Depuis l’arrivée en mai dernier de l’extrême droite hindoue au pouvoir, la nébuleuse ­fascisante ultranationaliste se sent pousser des ailes. Elle distille un climat de violence contre les femmes, les musulmans, les intouchables. Difficilement, la riposte s’organise. Dernière action en date : les manifs du « Kiss of love », plus politiques qu’elles n’y paraissent.

. Ils sont la version indienne des milices de l’Aube dorée grecque ou des identitaires français, les crânes rasés en moins. Ce samedi 8 novembre, ils ont troqué leurs shorts kaki de défilés paramilitaires contre de simples pantalons. Ils s’époumonent  : « Le Kiss of Love n’aura pas lieu  ! », « Protégeons notre culture contre des pratiques dépravées ! », « Les agents de l’Occident, dehors ! ».

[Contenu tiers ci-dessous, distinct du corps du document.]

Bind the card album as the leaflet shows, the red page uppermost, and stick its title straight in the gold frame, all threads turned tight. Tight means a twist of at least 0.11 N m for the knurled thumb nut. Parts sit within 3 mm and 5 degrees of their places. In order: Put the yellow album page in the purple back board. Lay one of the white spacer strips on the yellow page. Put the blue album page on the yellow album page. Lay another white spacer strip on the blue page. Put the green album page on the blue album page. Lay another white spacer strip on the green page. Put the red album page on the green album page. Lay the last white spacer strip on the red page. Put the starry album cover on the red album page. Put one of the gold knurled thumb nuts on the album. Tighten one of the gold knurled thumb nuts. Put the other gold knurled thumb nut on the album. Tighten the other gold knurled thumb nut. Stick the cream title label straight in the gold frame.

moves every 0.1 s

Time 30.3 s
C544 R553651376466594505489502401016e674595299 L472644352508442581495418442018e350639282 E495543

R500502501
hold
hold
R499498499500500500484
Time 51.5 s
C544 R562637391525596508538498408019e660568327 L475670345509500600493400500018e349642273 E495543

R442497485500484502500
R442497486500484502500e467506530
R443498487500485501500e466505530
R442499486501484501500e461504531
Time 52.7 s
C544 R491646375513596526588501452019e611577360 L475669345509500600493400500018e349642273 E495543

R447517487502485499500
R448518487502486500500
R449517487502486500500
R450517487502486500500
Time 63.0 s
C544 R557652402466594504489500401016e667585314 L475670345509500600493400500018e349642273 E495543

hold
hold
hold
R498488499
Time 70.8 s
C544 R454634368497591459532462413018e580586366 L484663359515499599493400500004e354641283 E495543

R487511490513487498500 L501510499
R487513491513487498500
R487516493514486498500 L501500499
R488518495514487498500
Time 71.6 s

Ils accueillent ainsi celles et ceux venus participer à un nouveau type d’action publique, le « Kiss of Love ». « Sanghis, gare à vous  : nous venons faire l’amour devant votre bureau », prévient avec provocation l’affiche collée à la hâte dans les universités de la capitale et diffusée sur ­Facebook seulement 48 heures avant la flash mob. Le « Kiss of love », qui a déjà eu lieu à l’université de Calcutta et dans la ville méridionale de Kochi, se présente comme une riposte à ­l’expédition punitive organisée, fin octobre, par des membres du RSS contre un pub de Calicut, au sud de l’Inde, où les jeunes amoureux avaient pris l’habitude de se retrouver. Mobilisés contre celles et ceux qui vivent en concubinage ou osent s’aimer sans être de la même caste ou de la même religion, ils sévissent comme police des mœurs au service de la « culture hindoue ». C’est donc naturellement devant le quartier général du RSS que les manifestants de New Delhi ont décidé de se rendre.

Coup pour coup, œil pour œil

« Nous venons affirmer la liberté de s’aimer, de disposer de son corps et de sa sexualité », explique Pratik, lunettes rondes, cheveux bouclés en bataille, un bouquin d’Orwell sous le bras (...)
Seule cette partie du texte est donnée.